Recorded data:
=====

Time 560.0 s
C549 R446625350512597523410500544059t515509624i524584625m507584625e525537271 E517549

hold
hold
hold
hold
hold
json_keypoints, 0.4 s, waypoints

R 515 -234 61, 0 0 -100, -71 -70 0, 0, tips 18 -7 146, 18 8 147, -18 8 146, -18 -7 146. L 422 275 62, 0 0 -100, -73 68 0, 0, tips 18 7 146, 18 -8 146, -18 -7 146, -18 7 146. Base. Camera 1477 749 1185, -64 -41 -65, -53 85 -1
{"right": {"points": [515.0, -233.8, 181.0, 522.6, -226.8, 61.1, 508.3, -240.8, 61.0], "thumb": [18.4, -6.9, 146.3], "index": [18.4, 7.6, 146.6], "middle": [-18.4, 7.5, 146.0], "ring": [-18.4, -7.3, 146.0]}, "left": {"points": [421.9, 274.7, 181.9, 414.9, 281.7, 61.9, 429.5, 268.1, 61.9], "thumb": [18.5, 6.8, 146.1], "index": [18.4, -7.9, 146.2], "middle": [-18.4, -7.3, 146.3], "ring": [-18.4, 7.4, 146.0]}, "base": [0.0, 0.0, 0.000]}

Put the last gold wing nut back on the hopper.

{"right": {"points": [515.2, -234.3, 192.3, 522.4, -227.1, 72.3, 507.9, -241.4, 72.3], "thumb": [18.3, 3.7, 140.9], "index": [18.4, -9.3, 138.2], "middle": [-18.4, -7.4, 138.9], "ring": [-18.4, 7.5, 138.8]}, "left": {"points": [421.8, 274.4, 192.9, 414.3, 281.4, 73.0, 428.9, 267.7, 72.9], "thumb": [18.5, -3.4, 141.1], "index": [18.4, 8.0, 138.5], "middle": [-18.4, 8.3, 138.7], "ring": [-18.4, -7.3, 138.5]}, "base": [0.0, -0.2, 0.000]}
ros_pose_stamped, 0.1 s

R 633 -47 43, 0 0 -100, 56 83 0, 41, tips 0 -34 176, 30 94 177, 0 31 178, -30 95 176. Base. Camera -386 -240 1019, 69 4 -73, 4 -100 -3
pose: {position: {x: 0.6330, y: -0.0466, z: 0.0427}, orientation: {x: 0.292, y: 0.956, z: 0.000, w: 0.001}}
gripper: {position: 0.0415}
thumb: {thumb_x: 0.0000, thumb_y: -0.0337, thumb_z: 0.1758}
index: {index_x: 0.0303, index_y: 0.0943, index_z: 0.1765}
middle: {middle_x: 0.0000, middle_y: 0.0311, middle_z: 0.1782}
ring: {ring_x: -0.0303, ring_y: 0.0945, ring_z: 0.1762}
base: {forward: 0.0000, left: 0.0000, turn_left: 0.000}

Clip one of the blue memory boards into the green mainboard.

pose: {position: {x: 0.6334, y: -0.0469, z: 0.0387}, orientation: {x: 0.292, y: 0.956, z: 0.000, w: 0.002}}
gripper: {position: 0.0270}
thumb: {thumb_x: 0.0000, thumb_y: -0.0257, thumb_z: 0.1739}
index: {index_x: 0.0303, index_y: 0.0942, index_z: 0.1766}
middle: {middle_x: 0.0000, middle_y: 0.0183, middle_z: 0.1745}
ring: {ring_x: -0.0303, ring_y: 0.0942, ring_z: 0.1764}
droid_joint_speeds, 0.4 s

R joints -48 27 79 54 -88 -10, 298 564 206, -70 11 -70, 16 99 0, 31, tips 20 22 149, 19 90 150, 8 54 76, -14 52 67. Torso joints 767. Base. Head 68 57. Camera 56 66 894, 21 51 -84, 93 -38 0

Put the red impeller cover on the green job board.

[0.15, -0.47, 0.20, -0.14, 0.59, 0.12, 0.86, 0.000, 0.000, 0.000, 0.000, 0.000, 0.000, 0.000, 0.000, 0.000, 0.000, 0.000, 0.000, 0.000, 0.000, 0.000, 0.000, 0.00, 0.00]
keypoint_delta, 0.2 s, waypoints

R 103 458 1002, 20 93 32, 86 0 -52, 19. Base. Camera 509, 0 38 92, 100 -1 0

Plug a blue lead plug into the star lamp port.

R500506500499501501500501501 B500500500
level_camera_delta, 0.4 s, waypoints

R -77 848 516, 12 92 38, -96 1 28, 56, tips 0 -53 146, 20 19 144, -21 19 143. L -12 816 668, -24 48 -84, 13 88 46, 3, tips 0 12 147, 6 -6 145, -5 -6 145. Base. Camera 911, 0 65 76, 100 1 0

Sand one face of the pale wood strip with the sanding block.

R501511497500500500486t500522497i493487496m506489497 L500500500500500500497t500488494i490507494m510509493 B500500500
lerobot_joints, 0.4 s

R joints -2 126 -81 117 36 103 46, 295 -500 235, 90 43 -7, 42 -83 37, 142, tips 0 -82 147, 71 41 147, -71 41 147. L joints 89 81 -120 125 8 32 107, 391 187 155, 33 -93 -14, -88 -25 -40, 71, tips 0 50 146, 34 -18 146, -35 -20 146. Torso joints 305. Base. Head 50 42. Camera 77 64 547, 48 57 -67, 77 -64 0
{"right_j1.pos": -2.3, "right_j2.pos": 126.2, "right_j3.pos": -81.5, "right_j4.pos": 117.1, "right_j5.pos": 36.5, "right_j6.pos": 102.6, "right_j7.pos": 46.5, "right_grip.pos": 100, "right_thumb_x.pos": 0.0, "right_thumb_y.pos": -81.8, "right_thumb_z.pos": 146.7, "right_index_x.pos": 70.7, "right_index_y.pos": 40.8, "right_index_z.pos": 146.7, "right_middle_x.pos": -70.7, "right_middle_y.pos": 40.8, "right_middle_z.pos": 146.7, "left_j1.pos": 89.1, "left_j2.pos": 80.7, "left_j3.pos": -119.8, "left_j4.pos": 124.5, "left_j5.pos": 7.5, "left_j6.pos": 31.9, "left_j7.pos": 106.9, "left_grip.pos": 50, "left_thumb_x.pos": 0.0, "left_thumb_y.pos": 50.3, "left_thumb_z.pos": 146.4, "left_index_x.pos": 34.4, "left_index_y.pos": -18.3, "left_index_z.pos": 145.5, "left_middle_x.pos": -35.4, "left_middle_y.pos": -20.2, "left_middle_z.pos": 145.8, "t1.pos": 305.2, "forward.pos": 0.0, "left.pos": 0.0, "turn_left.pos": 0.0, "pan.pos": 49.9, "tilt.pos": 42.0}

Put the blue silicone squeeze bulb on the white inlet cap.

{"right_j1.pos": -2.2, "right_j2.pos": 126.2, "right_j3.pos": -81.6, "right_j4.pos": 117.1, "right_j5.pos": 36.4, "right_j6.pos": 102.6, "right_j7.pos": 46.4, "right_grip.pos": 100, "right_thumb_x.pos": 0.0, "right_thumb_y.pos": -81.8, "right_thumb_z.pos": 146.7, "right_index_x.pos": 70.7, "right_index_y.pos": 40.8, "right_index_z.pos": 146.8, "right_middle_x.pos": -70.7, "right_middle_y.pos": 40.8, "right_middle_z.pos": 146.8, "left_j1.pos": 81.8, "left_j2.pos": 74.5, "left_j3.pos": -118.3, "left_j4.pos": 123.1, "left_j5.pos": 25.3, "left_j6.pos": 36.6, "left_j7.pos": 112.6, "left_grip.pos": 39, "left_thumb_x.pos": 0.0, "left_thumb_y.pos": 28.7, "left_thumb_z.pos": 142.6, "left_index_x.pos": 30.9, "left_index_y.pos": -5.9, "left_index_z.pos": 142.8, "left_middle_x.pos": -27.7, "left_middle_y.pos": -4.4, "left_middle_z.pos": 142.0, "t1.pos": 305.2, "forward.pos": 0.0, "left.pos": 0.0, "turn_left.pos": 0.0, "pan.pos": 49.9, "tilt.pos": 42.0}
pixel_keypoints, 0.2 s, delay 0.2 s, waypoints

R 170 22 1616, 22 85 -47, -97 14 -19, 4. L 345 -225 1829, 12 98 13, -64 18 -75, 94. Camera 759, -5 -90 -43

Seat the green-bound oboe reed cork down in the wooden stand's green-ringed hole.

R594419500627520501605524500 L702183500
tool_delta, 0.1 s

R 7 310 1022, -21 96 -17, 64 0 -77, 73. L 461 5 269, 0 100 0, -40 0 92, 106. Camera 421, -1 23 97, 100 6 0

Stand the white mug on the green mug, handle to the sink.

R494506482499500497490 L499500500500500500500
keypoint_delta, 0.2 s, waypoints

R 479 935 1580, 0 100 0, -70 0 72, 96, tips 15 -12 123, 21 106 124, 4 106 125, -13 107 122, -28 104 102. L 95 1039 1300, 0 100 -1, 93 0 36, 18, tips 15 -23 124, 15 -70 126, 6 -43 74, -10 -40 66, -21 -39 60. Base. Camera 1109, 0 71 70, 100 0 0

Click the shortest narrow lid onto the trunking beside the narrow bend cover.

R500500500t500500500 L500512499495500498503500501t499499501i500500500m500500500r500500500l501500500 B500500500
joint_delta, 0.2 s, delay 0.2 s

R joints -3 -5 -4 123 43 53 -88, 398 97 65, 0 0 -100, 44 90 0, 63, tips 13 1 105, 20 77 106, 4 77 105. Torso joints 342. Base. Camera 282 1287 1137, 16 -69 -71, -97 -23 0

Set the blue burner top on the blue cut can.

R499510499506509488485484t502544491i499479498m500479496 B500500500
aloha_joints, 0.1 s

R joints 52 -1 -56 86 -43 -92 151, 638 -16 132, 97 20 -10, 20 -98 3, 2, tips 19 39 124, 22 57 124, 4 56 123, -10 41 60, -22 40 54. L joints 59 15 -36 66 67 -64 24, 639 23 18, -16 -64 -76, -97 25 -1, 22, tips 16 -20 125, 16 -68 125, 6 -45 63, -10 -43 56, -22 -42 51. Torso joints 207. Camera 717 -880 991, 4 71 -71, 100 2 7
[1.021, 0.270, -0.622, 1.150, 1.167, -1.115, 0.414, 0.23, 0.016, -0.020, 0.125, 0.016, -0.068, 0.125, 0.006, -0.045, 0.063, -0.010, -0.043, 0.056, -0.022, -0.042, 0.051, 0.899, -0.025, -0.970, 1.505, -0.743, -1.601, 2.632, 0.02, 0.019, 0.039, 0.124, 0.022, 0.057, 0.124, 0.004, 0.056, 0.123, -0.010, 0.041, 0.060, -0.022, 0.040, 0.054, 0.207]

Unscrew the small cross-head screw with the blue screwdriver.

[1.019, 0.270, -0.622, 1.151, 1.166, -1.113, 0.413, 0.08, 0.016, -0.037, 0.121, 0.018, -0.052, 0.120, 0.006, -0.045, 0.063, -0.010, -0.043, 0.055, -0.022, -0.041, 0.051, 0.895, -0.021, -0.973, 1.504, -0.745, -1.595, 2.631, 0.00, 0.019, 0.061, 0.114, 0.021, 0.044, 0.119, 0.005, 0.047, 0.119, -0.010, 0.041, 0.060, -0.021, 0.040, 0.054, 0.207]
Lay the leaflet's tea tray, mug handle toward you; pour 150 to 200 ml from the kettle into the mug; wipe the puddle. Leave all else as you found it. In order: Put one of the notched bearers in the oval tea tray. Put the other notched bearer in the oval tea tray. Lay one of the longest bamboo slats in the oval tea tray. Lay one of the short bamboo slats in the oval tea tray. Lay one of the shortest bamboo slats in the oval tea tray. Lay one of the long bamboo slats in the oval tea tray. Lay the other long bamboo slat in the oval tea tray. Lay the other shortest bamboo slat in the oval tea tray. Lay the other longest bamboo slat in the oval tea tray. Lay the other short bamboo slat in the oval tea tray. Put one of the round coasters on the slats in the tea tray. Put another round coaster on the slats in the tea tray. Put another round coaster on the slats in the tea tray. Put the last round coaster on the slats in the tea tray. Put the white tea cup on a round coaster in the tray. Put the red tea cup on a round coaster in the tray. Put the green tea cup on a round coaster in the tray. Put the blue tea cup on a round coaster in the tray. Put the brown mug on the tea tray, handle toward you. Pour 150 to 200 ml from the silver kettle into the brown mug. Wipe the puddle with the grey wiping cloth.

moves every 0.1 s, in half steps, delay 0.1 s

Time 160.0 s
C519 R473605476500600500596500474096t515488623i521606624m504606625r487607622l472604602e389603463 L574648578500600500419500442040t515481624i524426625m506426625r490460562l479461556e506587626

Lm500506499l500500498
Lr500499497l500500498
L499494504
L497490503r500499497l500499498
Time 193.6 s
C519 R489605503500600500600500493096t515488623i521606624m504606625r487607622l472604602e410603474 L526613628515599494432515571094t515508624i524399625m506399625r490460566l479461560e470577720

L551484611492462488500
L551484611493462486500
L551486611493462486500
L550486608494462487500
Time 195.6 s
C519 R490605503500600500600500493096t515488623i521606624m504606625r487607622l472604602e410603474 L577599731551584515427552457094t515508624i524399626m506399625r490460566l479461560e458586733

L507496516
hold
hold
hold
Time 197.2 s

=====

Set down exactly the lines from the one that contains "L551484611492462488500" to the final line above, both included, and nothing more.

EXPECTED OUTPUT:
L551484611492462488500
L551484611493462486500
L551486611493462486500
L550486608494462487500
Time 195.6 s
C519 R490605503500600500600500493096t515488623i521606624m504606625r487607622l472604602e410603474 L577599731551584515427552457094t515508624i524399626m506399625r490460566l479461560e458586733

L507496516
hold
hold
hold
Time 197.2 s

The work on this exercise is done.